Swift Heroes 2025

Swift Heroes 2025

How A/B Testing can ruin your codebase
2025-04-08 , Main Stage

Elevator pitch

In this talk we'll take a critical look at the often overlooked engineering challenges and hidden costs of A/B testing. We'll explore how A/B testing increases code complexity, introduces risks of data corruption, expands the testing matrix, challenges debugging, etc. We'll shed light on the real impacts on developer experience and user satisfaction. I will provide real-life insights that might reshape your perception of A/B testing and convince you that it's a tool that needs to be wielded responsibly and requires a high engineering discipline.

Description

In this talk we'll cover the following topics related to often overlooked costs of A/B testing:
- Code complexity: Introducing variations and experimentation logic into the codebase can increase complexity, making it harder for developers to understand and maintain the code. Removing A/B test code and related infrastructure once a test is completed requires careful cleanup to avoid introducing technical debt or unnecessary complexity into the codebase.

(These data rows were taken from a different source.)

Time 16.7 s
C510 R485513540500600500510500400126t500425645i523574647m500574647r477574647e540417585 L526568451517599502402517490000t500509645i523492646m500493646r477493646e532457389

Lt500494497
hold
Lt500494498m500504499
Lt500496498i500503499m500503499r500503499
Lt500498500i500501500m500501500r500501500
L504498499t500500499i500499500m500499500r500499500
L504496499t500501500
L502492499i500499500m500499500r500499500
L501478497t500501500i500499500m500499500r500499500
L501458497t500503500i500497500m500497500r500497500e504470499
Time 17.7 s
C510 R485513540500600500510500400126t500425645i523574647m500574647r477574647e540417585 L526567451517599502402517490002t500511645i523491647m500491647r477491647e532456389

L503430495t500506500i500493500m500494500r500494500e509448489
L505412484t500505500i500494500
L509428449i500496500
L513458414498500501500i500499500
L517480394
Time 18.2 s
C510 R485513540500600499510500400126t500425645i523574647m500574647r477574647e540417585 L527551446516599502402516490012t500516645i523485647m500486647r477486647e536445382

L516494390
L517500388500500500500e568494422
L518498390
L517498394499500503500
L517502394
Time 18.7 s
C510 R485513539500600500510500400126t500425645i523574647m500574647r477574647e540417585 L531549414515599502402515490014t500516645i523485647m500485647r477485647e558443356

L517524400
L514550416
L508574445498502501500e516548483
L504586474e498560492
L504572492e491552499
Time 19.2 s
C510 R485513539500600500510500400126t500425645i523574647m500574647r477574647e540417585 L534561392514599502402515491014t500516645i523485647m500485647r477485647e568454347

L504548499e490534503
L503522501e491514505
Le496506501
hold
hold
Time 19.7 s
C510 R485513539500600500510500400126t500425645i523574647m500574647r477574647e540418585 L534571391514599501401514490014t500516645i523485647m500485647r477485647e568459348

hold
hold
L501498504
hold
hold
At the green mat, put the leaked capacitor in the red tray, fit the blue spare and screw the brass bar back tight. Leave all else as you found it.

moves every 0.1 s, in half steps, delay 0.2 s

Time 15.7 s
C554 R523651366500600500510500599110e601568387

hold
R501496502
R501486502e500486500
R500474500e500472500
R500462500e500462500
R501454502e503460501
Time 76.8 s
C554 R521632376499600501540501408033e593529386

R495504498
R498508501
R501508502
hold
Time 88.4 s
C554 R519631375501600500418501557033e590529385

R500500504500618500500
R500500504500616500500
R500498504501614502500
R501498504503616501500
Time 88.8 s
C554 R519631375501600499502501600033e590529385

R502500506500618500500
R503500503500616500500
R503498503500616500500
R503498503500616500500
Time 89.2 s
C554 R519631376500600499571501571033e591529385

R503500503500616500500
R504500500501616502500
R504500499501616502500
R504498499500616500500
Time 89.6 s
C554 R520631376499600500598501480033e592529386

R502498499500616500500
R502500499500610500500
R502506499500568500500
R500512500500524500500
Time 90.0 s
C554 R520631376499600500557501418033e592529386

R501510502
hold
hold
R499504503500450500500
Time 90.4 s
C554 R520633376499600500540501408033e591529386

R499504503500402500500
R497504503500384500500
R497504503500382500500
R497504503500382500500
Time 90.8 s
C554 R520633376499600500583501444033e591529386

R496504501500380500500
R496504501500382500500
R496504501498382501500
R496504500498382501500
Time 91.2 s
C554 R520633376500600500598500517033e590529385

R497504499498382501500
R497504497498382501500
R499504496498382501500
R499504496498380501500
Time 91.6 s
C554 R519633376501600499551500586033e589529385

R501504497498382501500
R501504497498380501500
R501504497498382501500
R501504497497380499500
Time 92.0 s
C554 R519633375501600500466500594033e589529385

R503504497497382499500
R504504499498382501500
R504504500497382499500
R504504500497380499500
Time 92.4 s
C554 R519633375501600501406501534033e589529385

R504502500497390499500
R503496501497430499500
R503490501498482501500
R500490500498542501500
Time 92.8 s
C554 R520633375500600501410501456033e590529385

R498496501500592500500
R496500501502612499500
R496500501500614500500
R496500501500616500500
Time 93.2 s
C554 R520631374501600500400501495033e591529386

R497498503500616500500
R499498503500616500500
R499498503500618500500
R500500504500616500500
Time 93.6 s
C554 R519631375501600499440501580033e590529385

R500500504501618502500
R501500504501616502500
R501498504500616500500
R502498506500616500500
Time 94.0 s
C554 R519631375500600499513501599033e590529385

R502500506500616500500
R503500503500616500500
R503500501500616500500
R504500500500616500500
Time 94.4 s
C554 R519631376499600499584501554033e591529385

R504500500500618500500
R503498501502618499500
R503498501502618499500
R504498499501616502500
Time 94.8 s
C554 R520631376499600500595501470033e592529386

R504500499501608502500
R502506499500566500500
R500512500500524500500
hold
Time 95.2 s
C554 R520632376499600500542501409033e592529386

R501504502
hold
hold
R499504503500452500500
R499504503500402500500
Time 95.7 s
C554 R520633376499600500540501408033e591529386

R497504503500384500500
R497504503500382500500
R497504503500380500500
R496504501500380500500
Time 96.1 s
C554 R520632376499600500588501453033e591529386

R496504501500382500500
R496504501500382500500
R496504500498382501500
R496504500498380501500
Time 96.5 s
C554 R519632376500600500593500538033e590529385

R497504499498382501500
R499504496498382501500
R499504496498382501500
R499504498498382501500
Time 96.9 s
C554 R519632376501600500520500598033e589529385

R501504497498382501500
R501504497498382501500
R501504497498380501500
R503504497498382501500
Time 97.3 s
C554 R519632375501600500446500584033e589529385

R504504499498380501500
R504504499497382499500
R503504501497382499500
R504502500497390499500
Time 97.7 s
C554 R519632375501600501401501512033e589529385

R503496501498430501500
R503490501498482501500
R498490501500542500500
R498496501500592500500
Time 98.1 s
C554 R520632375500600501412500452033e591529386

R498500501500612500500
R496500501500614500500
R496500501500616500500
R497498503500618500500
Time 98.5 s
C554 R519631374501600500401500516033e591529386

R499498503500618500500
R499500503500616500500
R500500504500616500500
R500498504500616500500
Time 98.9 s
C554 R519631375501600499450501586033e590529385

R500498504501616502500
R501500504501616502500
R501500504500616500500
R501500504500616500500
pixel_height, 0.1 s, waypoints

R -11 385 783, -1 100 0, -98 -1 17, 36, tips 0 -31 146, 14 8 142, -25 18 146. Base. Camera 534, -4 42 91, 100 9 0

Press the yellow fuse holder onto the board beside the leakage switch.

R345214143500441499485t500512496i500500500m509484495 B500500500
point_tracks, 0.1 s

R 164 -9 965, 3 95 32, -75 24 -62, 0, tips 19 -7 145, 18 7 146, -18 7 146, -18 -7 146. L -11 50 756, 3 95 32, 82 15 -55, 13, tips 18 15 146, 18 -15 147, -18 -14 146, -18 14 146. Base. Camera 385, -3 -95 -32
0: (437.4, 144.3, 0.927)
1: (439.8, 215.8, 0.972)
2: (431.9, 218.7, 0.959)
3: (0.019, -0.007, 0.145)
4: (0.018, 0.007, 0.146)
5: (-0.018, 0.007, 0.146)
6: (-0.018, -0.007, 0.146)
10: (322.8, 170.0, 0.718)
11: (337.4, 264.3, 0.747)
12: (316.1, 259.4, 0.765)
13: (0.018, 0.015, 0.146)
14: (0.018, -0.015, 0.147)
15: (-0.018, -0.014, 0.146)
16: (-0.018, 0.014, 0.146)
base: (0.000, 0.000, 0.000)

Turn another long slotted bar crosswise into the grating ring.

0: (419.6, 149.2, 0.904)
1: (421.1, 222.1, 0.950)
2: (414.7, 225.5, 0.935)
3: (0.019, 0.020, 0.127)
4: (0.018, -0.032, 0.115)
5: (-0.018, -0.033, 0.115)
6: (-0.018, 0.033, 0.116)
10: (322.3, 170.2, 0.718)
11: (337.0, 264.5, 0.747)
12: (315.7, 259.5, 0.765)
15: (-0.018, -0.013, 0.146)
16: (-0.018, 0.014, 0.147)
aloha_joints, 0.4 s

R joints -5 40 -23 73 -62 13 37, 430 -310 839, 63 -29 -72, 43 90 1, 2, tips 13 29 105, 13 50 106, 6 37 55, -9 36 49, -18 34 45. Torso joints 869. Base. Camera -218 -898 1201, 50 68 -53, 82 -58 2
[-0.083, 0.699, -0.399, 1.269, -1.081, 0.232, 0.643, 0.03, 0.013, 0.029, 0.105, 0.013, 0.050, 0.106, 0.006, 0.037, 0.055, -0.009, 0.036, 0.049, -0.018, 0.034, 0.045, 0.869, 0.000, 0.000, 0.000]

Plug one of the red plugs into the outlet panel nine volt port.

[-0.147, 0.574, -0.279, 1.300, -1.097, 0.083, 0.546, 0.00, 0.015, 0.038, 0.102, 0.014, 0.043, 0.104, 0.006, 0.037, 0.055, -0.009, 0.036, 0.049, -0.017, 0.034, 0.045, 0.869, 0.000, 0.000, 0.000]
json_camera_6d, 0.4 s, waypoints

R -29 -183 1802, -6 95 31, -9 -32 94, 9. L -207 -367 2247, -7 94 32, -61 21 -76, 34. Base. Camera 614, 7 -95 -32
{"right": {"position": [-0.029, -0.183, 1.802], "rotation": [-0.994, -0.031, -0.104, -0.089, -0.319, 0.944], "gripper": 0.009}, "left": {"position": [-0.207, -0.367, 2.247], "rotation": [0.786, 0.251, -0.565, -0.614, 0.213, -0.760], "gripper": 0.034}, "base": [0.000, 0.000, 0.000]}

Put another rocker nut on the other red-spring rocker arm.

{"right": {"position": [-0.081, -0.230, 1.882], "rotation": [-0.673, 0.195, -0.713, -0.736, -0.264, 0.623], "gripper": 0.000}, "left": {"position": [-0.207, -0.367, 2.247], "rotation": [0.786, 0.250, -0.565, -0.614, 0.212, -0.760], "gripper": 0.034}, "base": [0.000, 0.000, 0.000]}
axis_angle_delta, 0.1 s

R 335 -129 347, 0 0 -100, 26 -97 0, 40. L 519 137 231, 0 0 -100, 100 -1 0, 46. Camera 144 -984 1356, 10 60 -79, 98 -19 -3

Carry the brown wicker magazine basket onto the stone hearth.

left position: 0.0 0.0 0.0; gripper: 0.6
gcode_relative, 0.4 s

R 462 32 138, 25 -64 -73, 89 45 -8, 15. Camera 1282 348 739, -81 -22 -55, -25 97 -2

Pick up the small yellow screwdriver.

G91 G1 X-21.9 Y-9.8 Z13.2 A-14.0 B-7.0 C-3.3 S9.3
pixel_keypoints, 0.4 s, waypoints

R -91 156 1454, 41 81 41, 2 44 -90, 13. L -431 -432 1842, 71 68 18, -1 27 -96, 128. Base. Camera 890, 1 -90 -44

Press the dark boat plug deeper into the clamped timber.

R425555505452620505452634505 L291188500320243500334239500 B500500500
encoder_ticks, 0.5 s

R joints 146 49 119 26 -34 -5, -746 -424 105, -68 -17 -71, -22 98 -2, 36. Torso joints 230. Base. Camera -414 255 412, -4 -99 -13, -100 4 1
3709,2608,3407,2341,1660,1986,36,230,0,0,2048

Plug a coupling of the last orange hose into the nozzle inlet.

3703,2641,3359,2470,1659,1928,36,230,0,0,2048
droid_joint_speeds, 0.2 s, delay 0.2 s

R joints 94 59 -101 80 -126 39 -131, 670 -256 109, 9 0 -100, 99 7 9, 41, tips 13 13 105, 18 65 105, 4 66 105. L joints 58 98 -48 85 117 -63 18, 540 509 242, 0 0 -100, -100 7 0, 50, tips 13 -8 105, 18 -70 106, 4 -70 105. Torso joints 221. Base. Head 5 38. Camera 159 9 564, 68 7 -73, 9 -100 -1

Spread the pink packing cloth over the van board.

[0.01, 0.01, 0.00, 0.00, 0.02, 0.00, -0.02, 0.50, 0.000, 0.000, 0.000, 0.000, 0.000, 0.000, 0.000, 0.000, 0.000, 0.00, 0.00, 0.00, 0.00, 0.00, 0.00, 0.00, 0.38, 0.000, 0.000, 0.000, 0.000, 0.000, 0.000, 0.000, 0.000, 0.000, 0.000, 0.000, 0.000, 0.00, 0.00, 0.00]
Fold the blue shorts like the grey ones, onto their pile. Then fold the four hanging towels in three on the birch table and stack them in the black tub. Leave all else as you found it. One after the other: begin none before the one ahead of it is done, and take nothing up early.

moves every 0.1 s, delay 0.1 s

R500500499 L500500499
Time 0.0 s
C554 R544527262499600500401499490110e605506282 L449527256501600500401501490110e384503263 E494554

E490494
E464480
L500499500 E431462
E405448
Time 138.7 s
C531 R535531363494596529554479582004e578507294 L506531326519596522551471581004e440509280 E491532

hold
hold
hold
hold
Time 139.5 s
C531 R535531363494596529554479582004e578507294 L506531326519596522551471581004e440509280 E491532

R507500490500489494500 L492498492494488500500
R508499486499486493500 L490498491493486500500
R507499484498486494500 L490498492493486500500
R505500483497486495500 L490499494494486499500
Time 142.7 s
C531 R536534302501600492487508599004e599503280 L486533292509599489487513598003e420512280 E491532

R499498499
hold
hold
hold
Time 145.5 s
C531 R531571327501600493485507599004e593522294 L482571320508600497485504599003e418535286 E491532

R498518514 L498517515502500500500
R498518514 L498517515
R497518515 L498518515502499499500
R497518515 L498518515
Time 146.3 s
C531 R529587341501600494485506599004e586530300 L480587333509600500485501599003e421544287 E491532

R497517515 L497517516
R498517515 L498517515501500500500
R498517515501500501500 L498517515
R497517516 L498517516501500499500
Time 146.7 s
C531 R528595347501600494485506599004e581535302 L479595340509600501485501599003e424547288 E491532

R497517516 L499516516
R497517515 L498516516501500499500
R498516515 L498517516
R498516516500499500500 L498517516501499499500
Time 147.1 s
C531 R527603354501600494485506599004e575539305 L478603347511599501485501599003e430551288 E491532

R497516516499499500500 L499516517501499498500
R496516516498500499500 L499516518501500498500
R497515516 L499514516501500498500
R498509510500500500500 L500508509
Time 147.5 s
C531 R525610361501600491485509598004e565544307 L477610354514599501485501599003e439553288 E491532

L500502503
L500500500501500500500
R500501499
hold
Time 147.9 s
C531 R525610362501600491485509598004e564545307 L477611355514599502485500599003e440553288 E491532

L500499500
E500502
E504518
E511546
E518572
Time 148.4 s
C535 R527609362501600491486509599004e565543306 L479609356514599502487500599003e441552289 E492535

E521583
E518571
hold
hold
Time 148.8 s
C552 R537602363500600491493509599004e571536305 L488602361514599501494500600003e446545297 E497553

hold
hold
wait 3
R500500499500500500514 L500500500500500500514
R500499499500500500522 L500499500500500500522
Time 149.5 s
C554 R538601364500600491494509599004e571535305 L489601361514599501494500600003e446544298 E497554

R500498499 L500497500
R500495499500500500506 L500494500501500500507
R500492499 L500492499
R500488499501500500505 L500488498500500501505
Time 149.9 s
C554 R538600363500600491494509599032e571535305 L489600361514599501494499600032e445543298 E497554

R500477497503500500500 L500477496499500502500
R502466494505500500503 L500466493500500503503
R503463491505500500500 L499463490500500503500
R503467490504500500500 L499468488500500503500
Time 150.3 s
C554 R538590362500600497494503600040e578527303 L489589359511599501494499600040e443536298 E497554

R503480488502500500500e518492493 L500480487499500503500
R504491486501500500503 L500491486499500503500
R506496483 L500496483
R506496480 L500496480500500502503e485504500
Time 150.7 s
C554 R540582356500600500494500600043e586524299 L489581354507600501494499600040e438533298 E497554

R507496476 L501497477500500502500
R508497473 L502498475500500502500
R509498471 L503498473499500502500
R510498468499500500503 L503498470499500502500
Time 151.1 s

Failing to remove redundant code can clutter the codebase and make future development more challenging.
- Debugging Challenges: Debugging issues related to A/B test variations can be more challenging, especially when trying to diagnose discrepancies in behaviour across different test conditions.
- Expanded Testing Matrix: A/B testing expands the testing matrix, requiring QA teams to test multiple variations of features across different devices, platforms, and user segments, which can be time-consuming and resource-intensive.
- Complicates Test Environment Setup: QA teams may need to set up and maintain separate test environments to accurately test A/B test variations, adding overhead in managing and synchronising test environments with production.
- Data Corruption and Loss: Improperly managing the addition or removal of A/B tests could lead to data loss or gaps in the data stream. Adding and removing A/B tests can challenge user data integrity. Experiments can manipulate data that can't be undone once the experiment is removed.
- User Consent and Opt-Out: Ensuring that users are informed about A/B testing activities, their data usage, and providing mechanisms for users to opt-out of participation in tests if desired, to respect user preferences and maintain trust in data integrity practices.

...and more...

I'm an iOS engineer from London, working at Depop. In the past, worked on popular fintech products such as Monzo and Paymentsense, and I have a vast experience with A/B testing.